E, depois do corpo estendido no chão, sem pressa, absortos na via dolorosa, sem princípio e sem fim, com abuso tirânico, o puniram transmudando-lhe a vida numa interminável penitência, como Ahsverus (Judas) de Euclides da Cunha, monopolizando o ódio universal.

A crueldade foi acentuada pelas imagens divulgadas na internet, pelos gestos vivos da tortura tão trágica que a eterna condenada parecia ressuscitar de modo a desafiar a repulsa que saciou as almas crentes na versão sequer confirmada pela polícia.

E lá, diante do corpo estendido no chão, vozes com traços admiráveis de ironia triunfal vingaram-se de si mesmas: puniram-se da fraqueza moral, do barbarismo a que ainda estão agarradas. A apoteose da razão deu lugar ao instinto demoníaco.

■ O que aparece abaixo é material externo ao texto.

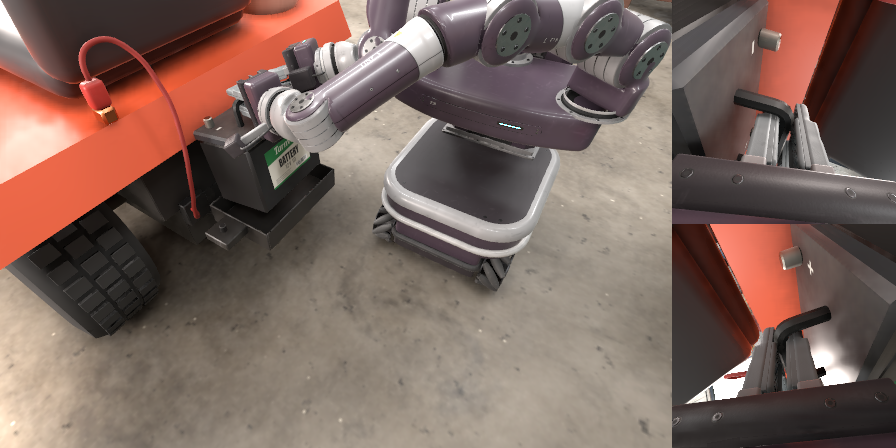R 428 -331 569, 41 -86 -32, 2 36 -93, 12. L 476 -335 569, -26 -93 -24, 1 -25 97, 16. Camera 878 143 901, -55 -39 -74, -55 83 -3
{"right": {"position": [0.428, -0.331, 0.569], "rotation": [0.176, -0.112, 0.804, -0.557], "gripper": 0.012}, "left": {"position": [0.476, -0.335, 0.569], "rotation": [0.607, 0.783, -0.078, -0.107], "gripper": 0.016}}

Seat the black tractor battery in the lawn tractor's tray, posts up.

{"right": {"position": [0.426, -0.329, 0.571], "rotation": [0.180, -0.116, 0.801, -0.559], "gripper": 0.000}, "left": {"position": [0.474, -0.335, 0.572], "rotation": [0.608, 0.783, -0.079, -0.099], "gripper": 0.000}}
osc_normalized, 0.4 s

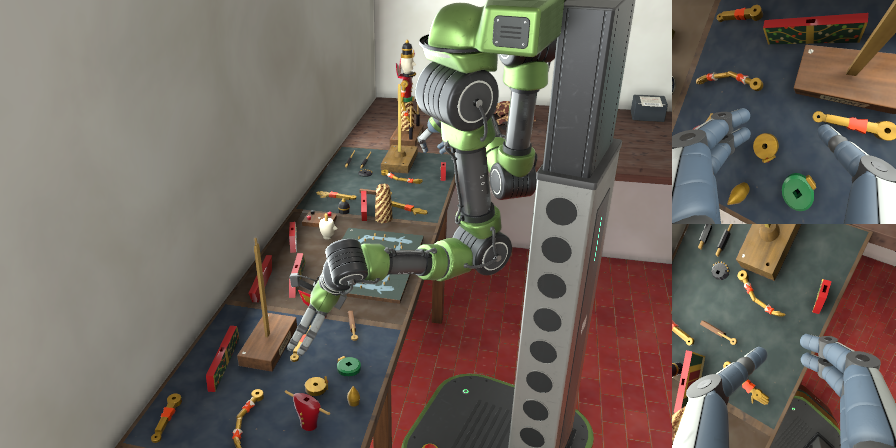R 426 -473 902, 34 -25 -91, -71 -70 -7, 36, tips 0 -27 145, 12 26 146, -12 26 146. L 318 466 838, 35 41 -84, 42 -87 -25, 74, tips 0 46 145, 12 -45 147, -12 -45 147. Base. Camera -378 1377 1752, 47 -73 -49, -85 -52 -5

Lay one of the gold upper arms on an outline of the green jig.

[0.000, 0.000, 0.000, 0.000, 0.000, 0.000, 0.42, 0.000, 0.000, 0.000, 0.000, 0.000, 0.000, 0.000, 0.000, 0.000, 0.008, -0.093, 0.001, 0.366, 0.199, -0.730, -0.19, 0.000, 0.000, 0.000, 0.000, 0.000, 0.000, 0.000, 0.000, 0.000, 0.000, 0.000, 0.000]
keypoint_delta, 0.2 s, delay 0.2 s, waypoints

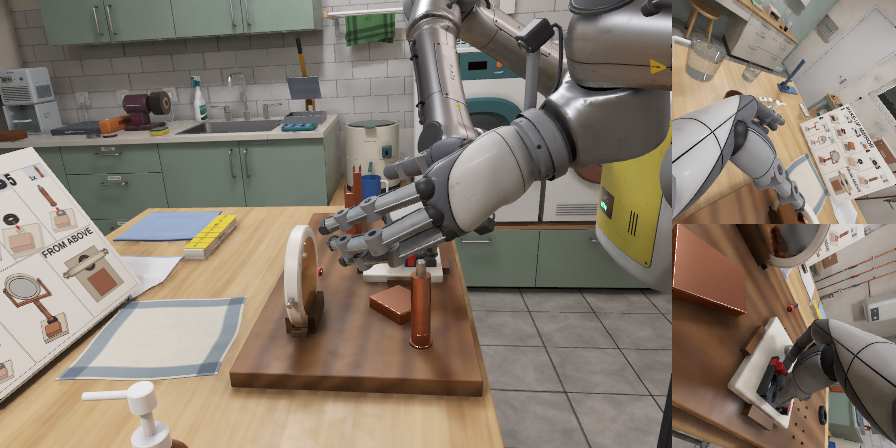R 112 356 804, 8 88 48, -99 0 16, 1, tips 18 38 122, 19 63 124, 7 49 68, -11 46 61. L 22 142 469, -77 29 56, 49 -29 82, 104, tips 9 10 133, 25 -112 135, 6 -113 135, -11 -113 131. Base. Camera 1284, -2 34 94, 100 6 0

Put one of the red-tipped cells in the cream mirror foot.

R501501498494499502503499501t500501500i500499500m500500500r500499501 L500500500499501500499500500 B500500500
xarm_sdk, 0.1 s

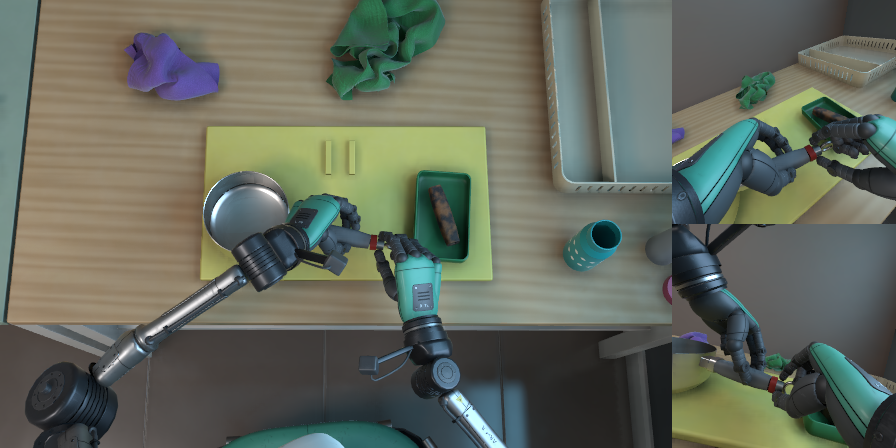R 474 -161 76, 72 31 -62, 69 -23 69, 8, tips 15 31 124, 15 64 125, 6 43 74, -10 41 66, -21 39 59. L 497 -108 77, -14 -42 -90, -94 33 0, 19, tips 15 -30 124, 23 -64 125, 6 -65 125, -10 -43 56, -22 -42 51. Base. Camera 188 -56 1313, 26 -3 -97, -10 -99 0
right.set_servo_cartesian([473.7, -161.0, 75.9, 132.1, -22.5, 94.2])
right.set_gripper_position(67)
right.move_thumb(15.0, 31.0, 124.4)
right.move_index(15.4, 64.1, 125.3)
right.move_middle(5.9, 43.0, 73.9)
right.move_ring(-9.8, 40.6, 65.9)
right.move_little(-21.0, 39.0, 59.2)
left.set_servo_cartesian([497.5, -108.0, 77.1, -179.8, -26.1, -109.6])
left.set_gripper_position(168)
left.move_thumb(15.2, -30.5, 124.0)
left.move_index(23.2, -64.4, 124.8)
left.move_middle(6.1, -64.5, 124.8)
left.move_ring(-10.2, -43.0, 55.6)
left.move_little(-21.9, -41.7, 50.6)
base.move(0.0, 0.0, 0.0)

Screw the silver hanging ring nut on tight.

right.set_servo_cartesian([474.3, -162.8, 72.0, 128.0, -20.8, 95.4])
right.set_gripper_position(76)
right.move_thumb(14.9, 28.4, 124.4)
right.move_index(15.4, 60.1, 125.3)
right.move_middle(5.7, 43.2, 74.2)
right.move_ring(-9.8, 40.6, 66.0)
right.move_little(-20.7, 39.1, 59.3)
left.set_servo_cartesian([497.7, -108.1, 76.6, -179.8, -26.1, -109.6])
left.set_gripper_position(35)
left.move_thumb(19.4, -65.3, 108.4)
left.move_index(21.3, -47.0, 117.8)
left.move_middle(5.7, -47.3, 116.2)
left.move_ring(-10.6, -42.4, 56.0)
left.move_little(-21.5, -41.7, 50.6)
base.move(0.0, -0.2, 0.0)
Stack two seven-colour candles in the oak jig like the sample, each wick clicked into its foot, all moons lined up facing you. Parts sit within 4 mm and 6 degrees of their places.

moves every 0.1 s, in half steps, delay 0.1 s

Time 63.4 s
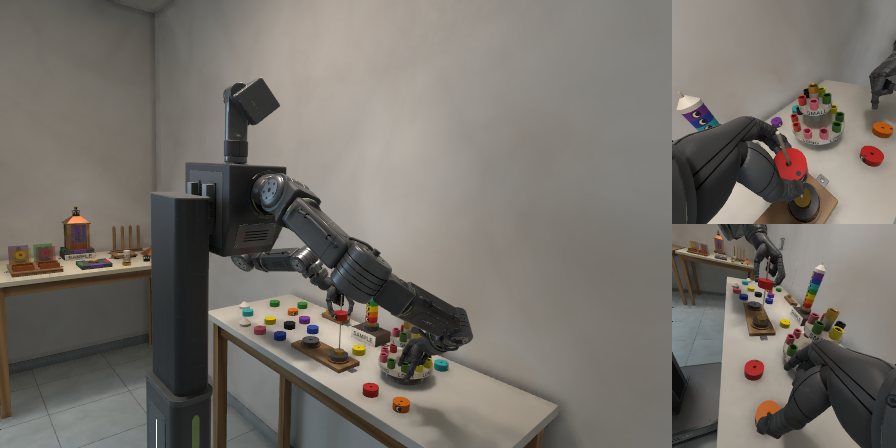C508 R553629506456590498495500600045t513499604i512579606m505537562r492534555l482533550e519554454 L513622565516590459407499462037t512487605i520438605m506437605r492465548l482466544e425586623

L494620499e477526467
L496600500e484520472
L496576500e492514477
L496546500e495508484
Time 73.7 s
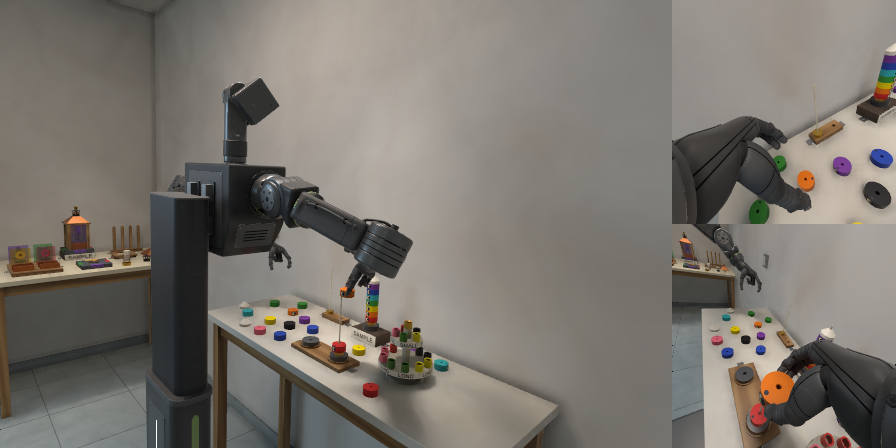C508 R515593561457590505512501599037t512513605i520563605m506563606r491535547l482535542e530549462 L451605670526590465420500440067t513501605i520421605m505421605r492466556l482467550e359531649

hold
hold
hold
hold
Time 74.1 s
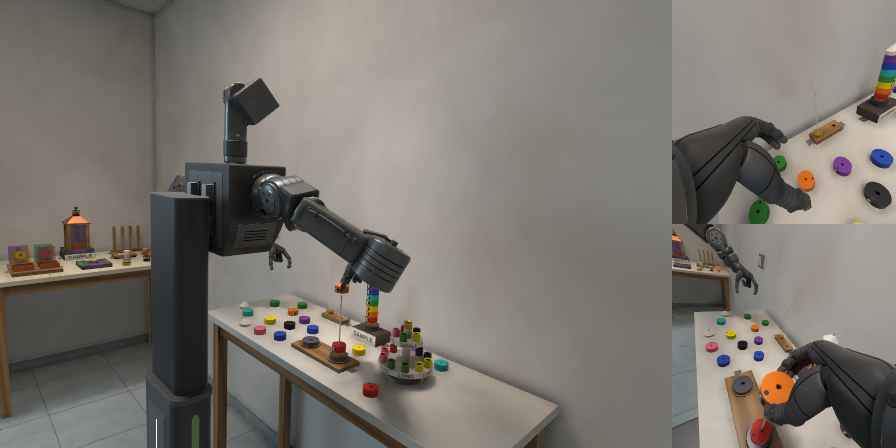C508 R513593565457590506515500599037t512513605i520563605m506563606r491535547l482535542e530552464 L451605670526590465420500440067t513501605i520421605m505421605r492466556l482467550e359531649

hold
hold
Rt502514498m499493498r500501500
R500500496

Está lá a figura espancada no chão, enquanto outras vozes vacilaram indecisas, desafiando maldições e risadas, que espalharam em roda desolação e terror. E a história deu cruel lição sobre a natureza humana, demonstrando que o respeito pela vida de qualquer pessoa foi proporcional ao poder que elas detinham no momento. A força bruta, a tirania, o despotismo, a opressão se repetiram, como na tradição da malhação do Judas.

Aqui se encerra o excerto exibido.